Ienobu, who became the sixth Shogun, struggled to correct Tsunayoshi's maladministration and was expected by the common people to be a stateswoman, but due to frailty, she died three years after assuming the shogunate. At this time, Sakyō had a half-hearted one-night stand with Akifusa, who was disturbed by her proprietress's death, which became the prelude to the Ejima-Ikushima affair.

===Ietsugu===
Upon Ienobu's death, Ienobu's Official Husband, Kunihiro, changed his name to Ten'ei-in and Sakyō changed his name to Gekkō-in, and both became ordained. Ienobu and Gekkō-in's daughter, Chiyo, became the seventh Shogun, Ietsugu. Ietsugu, only four years old, was so sickly that she was in danger of failing to reach adulthood, and there was a conflict in the Ōoku between Ten'ei-in of Yoshimune in the Kishū Domain faction and Akifusa and Gekkō-in of Tsugutomo in the Owari Domain faction over who should be the next Shogun. At that time, Ejima, the General Director of the Ōoku, who was on Gekkō-in's side, was captured as a result of the Ejima-Ikushima affair. It was a plot by Yoshimune's faction to force him to testify against Gekkō-in and Akifusa for their infidelity, but Ejima denied everything and was sentenced to death. Gekkō-in asked Ten'ei-in to spare Ejima's life and maintain the treatment of Akifusa after the change of Shogun in exchange for Yoshimune's nomination as the next Shogun, which Ten'ei-in accepted.

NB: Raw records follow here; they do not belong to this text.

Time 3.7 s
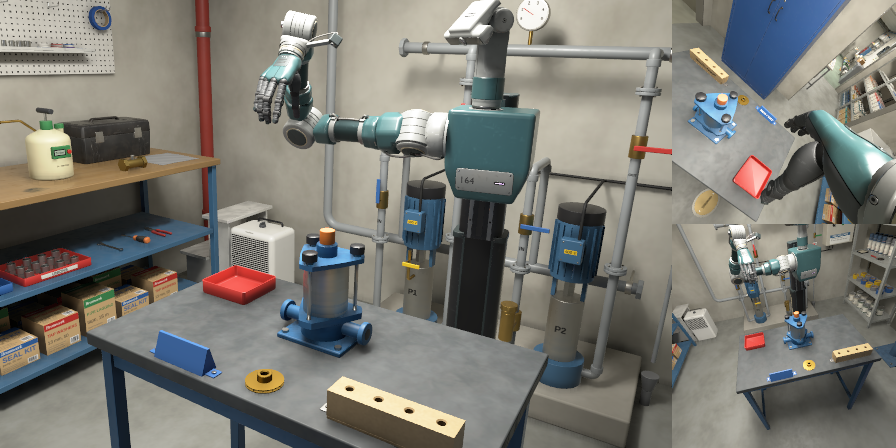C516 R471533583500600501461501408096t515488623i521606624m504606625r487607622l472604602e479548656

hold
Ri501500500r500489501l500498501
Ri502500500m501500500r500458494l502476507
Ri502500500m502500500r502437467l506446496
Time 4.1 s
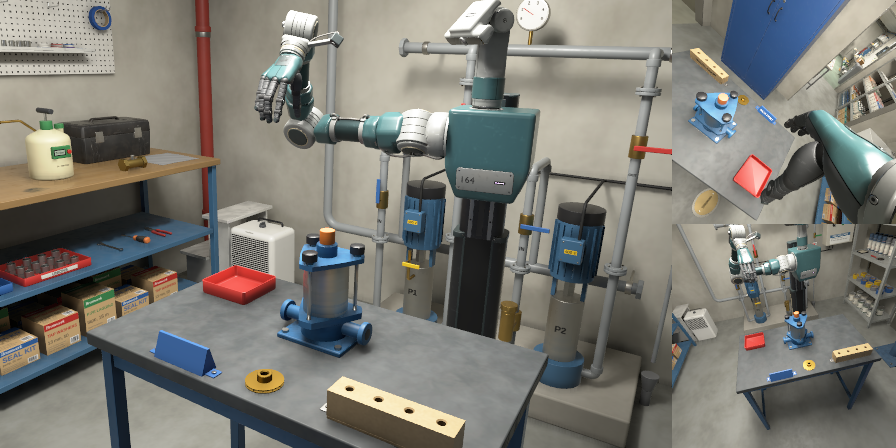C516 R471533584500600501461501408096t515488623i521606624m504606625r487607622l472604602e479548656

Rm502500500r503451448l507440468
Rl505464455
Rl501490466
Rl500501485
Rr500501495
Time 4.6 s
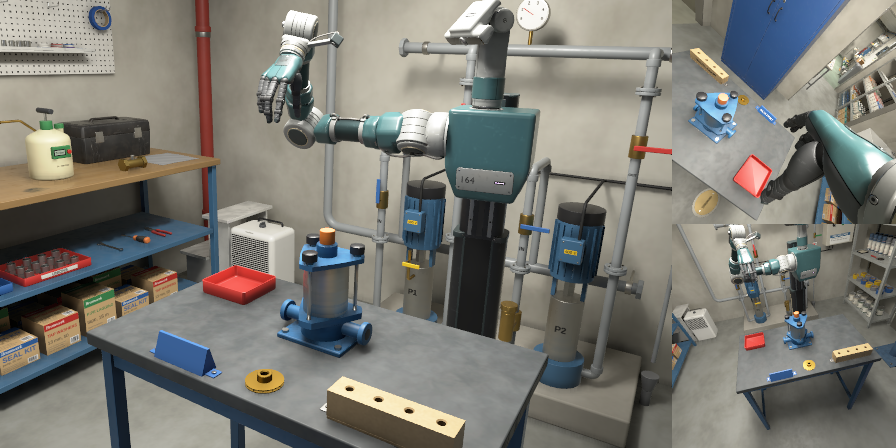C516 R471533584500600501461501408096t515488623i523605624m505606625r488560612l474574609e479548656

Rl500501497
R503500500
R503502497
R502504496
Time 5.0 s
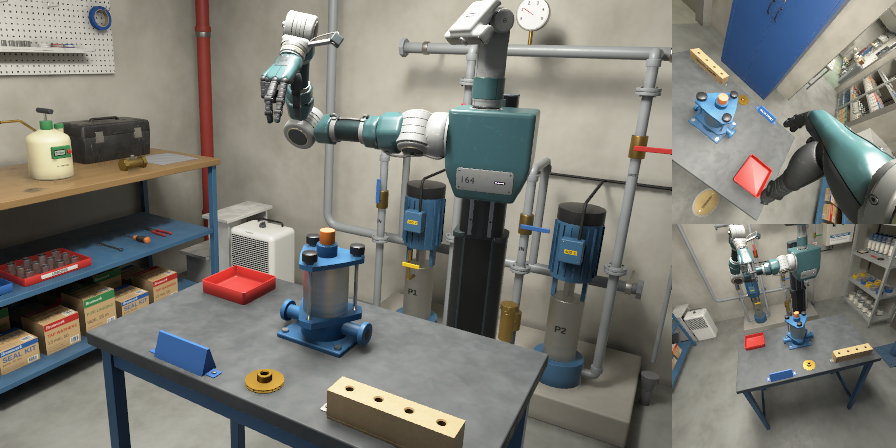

As a result, Yoshimune was chosen as the eighth Shogun. Ietsugu then died of illness at the age of seven.

===Ieshige===
Yoshimune, who had learned about the history of the Ōoku and Japan up to this point from reading the unofficial record, the Chronicle of the Dying Day, feared that she would be invaded by foreign nations with few men in Japan, and began efforts to eradicate the redface pox. At the same time, Yoshimune also made groundbreaking political reforms and was soon blessed with three daughters, and her rule seemed secure. However, Ieshige, the eldest daughter, had language disorder, while Munetake, the second daughter, was good-looking and intelligent, so much so that people suggested that Ieshige be disinherited and Munetake become the heir. Yoshimune, who knew that Ieshige's intelligence was normal and that she suffered from physical disabilities, declared that Ieshige would be the next Shogun, but Ieshige's character was distorted by the prejudice and ridicule she was subjected to, and she spent her days indulging in drinking and lust. The negative legacy of Yoshimune's rule, natural disasters, and the fact that Yoshimune was still alive and well as the Shogun Emerita, led Ieshige's rule to be regarded as incompetent as a Shogun. On the other hand, Ieshige's Chief Retainer, Tanuma Okitsugu, was recognized by Yoshimune for her insightful talents and began to play an active role on the political stage.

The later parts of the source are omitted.